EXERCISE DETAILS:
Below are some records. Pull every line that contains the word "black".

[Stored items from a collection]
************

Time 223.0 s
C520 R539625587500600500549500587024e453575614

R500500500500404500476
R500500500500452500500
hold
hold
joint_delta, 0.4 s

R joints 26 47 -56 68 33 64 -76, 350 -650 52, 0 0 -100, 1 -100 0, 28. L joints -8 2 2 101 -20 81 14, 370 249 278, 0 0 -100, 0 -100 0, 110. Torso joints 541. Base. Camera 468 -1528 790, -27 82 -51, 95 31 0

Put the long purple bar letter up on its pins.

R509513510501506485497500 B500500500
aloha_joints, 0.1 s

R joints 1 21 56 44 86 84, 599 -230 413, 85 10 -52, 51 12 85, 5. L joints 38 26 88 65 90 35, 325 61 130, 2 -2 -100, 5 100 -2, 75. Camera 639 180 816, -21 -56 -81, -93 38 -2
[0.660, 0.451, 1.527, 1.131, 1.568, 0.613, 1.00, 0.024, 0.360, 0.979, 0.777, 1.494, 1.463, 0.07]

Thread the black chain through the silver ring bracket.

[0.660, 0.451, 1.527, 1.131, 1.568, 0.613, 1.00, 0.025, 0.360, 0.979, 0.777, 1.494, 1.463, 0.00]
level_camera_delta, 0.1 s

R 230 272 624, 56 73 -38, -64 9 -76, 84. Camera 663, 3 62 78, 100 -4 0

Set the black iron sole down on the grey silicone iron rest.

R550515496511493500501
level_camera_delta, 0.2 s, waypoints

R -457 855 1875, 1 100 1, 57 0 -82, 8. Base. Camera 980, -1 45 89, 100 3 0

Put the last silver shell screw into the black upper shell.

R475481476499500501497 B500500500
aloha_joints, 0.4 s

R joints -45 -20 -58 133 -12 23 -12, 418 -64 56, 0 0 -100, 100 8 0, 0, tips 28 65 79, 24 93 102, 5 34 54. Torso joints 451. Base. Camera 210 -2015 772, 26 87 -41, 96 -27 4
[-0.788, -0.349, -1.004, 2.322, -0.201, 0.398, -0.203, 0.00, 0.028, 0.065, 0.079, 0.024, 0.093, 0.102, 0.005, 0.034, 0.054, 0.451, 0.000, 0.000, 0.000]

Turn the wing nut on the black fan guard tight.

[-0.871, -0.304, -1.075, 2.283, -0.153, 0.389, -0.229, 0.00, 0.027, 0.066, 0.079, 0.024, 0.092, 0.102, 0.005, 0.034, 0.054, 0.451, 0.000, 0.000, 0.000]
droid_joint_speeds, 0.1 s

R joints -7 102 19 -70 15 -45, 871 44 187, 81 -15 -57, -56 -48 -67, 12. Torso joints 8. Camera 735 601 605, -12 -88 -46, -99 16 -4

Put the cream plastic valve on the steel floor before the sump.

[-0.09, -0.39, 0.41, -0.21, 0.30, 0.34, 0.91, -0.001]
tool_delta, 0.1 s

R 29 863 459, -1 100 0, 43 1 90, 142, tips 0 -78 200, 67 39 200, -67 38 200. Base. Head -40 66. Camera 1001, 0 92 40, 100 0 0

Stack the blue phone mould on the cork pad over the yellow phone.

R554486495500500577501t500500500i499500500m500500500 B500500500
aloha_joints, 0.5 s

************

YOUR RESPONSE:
Thread the black chain through the silver ring bracket.
Set the black iron sole down on the grey silicone iron rest.
Put the last silver shell screw into the black upper shell.
Turn the wing nut on the black fan guard tight.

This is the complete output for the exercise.